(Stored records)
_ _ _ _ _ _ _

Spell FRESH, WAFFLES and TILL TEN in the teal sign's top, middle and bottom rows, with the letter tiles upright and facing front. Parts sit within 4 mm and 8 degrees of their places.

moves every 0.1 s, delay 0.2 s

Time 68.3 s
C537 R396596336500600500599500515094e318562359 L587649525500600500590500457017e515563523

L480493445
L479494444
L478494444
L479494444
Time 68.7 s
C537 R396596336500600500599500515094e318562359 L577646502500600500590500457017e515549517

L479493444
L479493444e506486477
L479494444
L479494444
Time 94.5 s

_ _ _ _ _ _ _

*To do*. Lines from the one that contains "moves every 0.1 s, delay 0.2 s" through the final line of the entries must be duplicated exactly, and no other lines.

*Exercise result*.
moves every 0.1 s, delay 0.2 s

Time 68.3 s
C537 R396596336500600500599500515094e318562359 L587649525500600500590500457017e515563523

L480493445
L479494444
L478494444
L479494444
Time 68.7 s
C537 R396596336500600500599500515094e318562359 L577646502500600500590500457017e515549517

L479493444
L479493444e506486477
L479494444
L479494444
Time 94.5 s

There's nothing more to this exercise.